By the tenth century A.D., in the view of most of the authorities, the process
was complete: The rules of law created by God and implemented by Mohammed had
been established, the gates of interpretation (ijtihad) were closed. It remained only for rulers to appoint
judges, qadis, who would base their
rulings on the work that had already been done by the legal scholars.[3]
This
traditional view of the development of Islamic law was challenged in the mid-20th century by western scholars, in
particular Joseph Schacht, who argued that it was inconsistent with the
available data on the early history of Islam.[4] He pointed out a large
number of cases in which companions of the Prophet, who would surely have been
familiar with the legal rules he followed, made decisions inconsistent with the
rules later deduced from hadith.

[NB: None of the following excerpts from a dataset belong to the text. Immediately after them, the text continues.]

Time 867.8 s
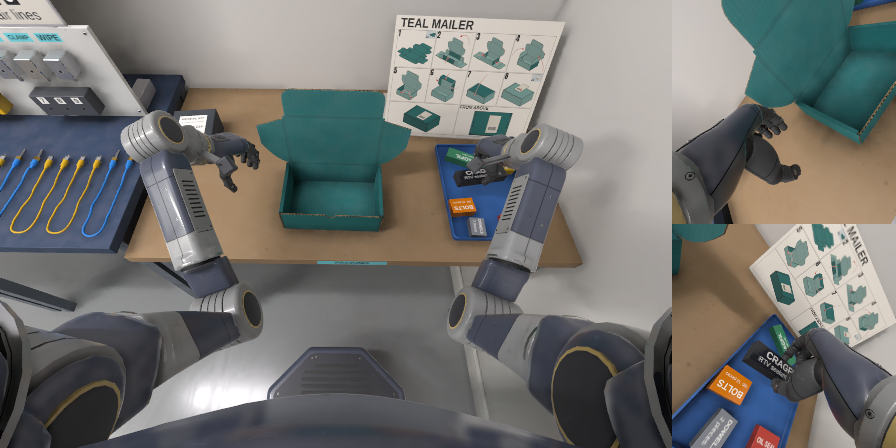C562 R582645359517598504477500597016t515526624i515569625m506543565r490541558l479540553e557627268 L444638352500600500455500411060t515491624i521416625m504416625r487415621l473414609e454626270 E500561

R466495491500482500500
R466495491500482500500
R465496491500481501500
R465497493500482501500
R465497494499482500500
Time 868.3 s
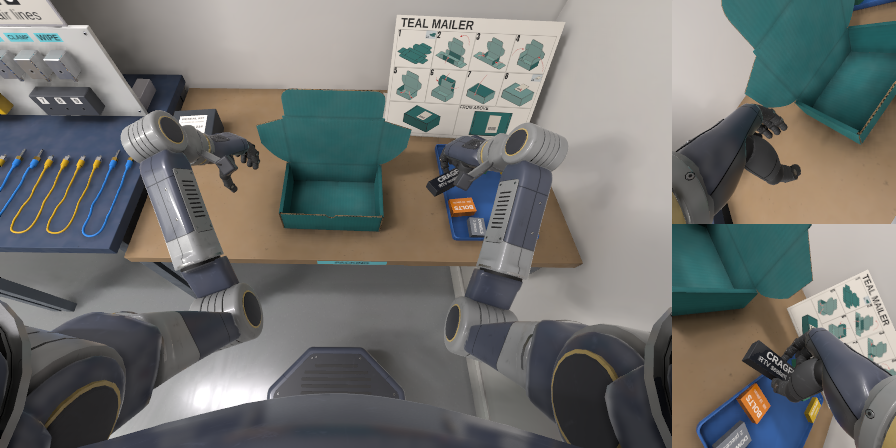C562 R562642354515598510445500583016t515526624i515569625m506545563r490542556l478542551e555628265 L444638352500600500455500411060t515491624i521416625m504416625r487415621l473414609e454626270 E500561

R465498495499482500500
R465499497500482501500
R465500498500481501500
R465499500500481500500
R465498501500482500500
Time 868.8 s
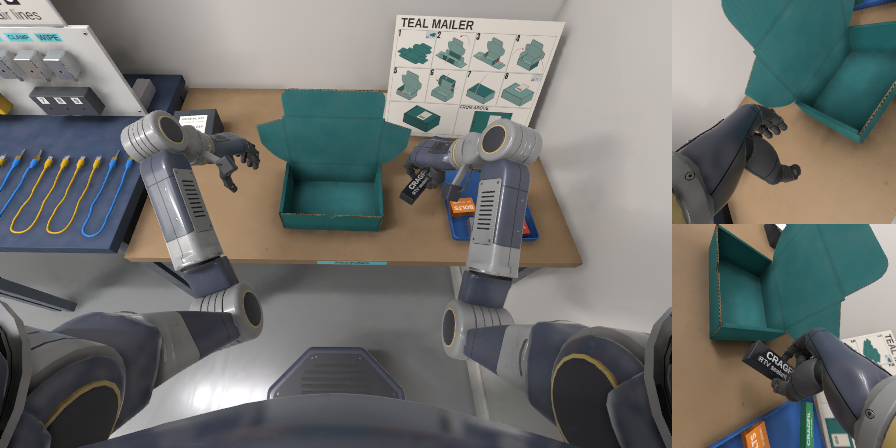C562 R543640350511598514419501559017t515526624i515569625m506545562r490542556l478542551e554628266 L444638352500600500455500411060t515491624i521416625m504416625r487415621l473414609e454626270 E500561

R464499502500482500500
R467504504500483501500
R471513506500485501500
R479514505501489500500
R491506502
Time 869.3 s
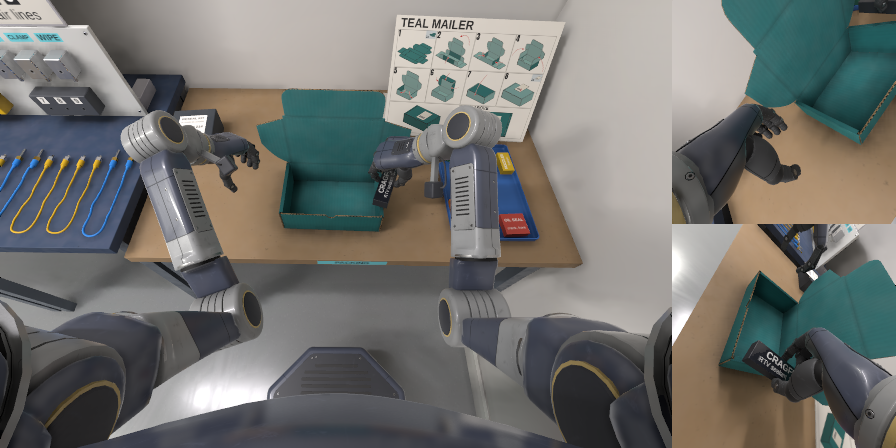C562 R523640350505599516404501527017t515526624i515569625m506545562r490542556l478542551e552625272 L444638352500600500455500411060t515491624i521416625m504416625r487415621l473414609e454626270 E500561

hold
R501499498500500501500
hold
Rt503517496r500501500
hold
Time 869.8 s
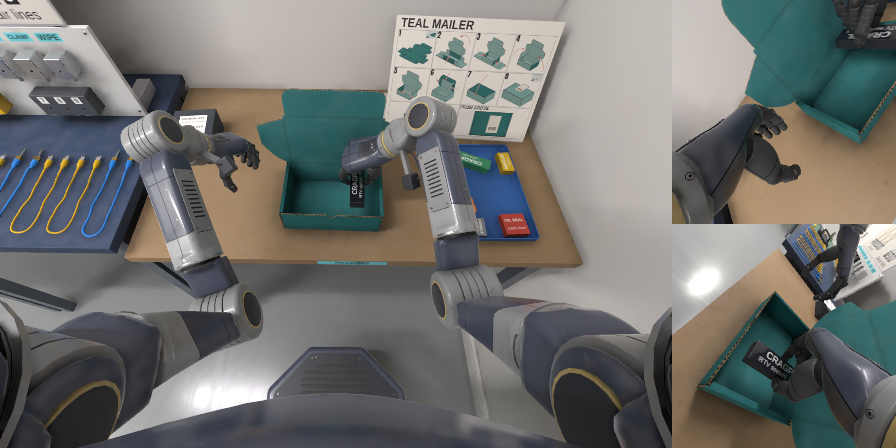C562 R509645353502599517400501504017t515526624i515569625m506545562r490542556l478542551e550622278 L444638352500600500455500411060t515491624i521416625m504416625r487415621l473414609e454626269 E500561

His
conclusion was that all or almost all of the hadith, including the supposedly authenticated ones, were bogus,
invented in the early centuries in the course of conflicts over the law. In his
view Muslim law was actually an amalgam of pre-existing Arabic legal rules,
administrative regulations created by the first Muslim dynasty, and legal rules
taken over from the rules of the conquered provinces.
The
Schools of Law
In
the early centuries, Sunni legal scholars divided themselves into four
different schools, each associated with the work of a single scholar from whom
they took their name: Maliki, Hanbali, ShafiÕi, and Hanafi. They agreed on the
broad outline of the law, disagreed on the details. Thus, for example, the
punishment for drinking wine was eighty lashes according to three of the
schools, forty according to the fourth (Shafi'i). Three schools interpret the
rule as forbidding the consumption of any intoxicant, one (Hanafi) as
forbidding only wine drinking and intoxication.
While
the schools differed in detail, they regarded each other as mutually orthodox.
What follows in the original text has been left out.